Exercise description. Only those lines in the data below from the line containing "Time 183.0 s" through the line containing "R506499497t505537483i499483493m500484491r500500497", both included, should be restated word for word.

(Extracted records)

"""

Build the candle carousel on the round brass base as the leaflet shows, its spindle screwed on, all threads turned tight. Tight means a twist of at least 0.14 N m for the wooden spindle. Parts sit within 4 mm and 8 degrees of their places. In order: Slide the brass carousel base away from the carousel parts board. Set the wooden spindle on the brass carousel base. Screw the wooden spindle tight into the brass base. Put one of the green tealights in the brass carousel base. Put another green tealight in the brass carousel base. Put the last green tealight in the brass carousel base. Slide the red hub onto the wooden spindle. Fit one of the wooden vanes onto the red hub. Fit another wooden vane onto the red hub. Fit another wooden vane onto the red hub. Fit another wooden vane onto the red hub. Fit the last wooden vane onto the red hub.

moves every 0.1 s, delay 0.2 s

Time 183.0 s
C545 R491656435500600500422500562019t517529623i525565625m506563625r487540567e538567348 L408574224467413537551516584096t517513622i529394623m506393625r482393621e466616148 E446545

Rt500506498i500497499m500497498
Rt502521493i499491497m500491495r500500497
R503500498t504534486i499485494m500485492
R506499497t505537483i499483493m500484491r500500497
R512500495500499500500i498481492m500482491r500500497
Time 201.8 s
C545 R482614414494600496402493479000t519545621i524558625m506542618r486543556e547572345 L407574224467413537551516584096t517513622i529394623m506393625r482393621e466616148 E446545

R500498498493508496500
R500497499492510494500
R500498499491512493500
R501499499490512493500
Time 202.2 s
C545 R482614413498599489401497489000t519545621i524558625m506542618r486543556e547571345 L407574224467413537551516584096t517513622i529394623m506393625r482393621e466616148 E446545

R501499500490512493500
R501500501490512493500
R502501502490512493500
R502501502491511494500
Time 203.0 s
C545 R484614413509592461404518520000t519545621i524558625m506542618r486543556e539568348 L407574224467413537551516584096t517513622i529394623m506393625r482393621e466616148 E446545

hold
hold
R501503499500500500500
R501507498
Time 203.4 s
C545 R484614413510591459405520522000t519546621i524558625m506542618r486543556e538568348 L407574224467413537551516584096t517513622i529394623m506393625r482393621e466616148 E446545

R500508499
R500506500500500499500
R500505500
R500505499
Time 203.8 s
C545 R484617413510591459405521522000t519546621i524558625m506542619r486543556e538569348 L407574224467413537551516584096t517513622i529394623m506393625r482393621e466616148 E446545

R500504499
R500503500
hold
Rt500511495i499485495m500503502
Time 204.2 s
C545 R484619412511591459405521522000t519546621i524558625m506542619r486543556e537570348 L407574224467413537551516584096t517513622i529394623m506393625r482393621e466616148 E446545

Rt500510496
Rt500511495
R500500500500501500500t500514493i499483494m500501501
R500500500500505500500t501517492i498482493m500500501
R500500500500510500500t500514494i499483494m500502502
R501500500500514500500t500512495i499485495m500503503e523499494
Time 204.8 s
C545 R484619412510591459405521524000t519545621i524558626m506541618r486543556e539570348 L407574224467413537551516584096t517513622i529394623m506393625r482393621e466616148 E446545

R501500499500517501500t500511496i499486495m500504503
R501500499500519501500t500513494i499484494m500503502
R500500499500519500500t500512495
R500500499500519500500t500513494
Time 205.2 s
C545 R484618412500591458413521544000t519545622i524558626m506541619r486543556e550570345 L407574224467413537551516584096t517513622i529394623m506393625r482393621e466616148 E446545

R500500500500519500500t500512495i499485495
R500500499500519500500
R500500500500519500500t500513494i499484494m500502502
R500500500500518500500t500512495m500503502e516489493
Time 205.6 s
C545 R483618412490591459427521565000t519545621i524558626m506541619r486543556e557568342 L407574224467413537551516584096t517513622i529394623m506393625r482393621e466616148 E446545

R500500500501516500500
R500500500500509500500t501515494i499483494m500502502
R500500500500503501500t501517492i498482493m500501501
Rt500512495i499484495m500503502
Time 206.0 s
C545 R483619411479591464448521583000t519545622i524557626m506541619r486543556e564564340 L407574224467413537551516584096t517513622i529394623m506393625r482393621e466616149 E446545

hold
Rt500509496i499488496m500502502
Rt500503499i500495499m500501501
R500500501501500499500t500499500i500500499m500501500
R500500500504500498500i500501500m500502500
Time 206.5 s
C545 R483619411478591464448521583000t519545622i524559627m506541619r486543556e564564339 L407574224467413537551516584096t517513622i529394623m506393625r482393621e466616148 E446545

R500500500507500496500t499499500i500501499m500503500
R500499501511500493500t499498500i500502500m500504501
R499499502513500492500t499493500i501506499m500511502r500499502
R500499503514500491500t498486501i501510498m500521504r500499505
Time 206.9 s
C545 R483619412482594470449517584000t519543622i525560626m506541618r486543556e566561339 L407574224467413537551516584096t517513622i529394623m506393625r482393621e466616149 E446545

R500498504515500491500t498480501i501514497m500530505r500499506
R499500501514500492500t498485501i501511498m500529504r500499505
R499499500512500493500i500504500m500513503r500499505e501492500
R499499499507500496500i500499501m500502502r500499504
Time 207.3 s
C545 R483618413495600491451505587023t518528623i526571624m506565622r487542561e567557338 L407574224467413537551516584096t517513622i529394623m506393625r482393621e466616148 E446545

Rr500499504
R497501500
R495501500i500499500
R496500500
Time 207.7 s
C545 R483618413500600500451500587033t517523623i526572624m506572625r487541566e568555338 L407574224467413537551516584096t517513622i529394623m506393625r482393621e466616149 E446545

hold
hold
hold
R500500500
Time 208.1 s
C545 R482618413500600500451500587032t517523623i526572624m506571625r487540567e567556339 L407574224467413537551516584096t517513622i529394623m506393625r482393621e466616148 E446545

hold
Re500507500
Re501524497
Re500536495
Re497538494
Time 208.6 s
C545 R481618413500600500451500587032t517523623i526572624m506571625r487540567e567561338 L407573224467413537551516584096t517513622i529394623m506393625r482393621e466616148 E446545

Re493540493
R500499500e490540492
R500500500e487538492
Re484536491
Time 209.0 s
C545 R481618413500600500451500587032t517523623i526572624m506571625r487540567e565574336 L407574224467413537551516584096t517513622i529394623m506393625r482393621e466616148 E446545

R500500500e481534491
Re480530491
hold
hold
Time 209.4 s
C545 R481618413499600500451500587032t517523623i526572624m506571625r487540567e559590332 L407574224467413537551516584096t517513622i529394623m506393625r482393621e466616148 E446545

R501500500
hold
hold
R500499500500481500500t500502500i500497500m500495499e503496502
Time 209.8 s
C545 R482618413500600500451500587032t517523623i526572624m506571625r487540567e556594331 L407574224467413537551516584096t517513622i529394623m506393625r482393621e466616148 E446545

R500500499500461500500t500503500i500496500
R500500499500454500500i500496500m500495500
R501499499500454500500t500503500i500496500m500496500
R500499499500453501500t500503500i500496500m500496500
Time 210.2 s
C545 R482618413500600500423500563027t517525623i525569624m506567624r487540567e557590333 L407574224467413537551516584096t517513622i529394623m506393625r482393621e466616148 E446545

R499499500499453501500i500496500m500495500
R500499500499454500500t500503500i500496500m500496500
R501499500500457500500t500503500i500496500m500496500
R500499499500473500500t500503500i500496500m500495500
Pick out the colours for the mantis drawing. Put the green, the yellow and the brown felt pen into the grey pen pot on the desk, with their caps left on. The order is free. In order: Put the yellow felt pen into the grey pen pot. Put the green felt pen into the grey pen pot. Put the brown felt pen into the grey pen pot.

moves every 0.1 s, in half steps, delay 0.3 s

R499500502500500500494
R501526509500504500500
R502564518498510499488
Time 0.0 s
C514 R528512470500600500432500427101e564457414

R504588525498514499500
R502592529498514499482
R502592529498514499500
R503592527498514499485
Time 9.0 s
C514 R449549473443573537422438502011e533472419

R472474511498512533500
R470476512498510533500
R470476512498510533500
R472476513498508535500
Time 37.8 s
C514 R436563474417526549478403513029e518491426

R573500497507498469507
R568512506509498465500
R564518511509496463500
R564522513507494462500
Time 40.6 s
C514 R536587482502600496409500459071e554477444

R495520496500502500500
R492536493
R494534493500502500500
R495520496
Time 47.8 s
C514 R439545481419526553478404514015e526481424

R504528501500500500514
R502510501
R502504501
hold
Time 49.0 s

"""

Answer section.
Time 183.0 s
C545 R491656435500600500422500562019t517529623i525565625m506563625r487540567e538567348 L408574224467413537551516584096t517513622i529394623m506393625r482393621e466616148 E446545

Rt500506498i500497499m500497498
Rt502521493i499491497m500491495r500500497
R503500498t504534486i499485494m500485492
R506499497t505537483i499483493m500484491r500500497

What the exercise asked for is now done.